Ok Vicki, Since you posted this thread I've been debating how much and what brain fade moment I was willing to disclose on account it may further incriminate my already fragile reputation (hah). Sooooo, I decided settled on one that happened yesterday and one that relates to medhelp. Ok yesterday I was rushing like a nut , doing 10 things at once. I pulled out into traffic, crossed a median about to proceed into the hwy . I meant to punch my window washer button on my steering wheel but pushed on the right side of it instead of the left. Yup, instead of water squirting out I put my car into PARK instead of drive and it came to a screeching halt and stopped me smack in the flow of the oncoming traffic. It took me a few seconds (seemed like 10 min) to figured out what I did. I put it back in drive and got dirty looks from all that had to brake and keep from hitting me ughhhh. Ok, now for my second reveal. 2 years ago while in the mountains of NC I decided I'd go to an alanon meeting. I had never been and although I needed to go to AA or NA, I wanted to get my feet wet in alanon. I drove to a neighboring town cause I read that they had meetings in the local moose lodge on Tue. nights. I walked in and there were 7 people in the room sitting around the table. I was sweating bullets and had such inner jitters you wouldn't believe. I signed in sat down and 10 minutes into the meeting after they handed out pamphlets (recepies), I realized I was in a weight watchers meeting instead. I still don't know what the he-- I read that had me thinking it was an alanon meeting but I apparently had the wrong night. I nearly stroked out with a flushed face full of embarrassment. I had to announce I was in the wrong place and exit. true story. Only for you Vic!!!!!!! Man, I'm cringing just thinking back......
Oh you guys that is just too much!!!!!! When I got married I was sooo spaced out from the night before..We went to a casino after and my hub and I still had our wedding clothes on..I saw this guy standing there in his tux..I went up to him and stood there just a yacking at him..He walked away..I was mad..Hey whats up I said..OMG it was another wedding couple..Not my hub but he was cute too....Oh I was very red in the face....lol
That's hilarious! I did something like that when I was very young and not addicted to anything. Was walking along in Circus Circus with my now ex and we stopped to look at something..then I put my arm I. His and started walking again chatting about all the cool stuff. When I stopped for a second I looked up and said Hey, your not my hisband! The man responded, No but its been fun walking with you. He started laughing and I turned to look baci and find my ex laughing and pointing at me. So embarrassing!

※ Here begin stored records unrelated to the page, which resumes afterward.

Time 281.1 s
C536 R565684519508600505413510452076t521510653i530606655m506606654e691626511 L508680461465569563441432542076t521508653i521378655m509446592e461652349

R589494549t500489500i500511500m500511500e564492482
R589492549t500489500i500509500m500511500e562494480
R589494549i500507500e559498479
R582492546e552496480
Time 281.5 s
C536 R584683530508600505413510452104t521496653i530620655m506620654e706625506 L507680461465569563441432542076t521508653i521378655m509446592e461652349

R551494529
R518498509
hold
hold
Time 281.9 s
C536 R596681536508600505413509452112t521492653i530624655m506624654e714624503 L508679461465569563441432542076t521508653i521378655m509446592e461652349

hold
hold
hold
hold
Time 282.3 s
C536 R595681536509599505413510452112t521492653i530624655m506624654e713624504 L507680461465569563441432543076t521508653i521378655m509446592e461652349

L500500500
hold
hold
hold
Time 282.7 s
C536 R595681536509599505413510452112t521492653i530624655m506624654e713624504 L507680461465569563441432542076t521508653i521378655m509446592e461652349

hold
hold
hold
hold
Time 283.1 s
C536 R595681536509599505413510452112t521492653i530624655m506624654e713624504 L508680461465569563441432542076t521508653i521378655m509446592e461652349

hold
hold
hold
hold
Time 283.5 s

Oh good lord addict!!! Now that is a classic!!!!! lol
My wife and I were in the grocery store one evening and she was looking for a particular item, as usual I was trying to hurry her along. I put my arm around her waist and started directing her down the isle, said something like "come on sweet stuff" and gave her a light pat on her backside But I had grabbed the wrong lady! My wife was still knelt down looking for cream of tarter or something.
She and the other couple just about laughed me out of the store!
They were good natured about it all, but it was emarassing!
Now we are just old bats!!! lol
I was at a second hand store looking at curtains for my room I was repainting. I couldn't make up my mind, so I went out to my car to get a quart sized can of it to match up. I picked which curtains I liked best, started to head back to put the other set back and suddenly realized I left my paint can in the Home Depot bag on the counter up front.....this is where it gets good...
I turned around immediately (which was nano seconds) headed back to counter and my plastic bag and paint can was gone! The gal asked what was wrong, I told her. She runs out in parking lot to check to see if someone picked it up. Another clerk starts checking around and another starts to go back to see if someone turned it in. Meanwhile I'm clucking like a mad hen saying "who would steal a small can of paint", "that just pisses me off", "what would someone do with a quart of special paint", "I just bought that: etc. Then I tell the clerk "well, I will just pay for this curtain". She looks at me and says "does it look like that paint can hanging off your arm?" OMG! I forgot I had looped the bag handles over my arm while carrying my purse and curtains. I laid my head on the counter and started laughing. The clerk says "I think you are ready to go home". LOL! Wowsa!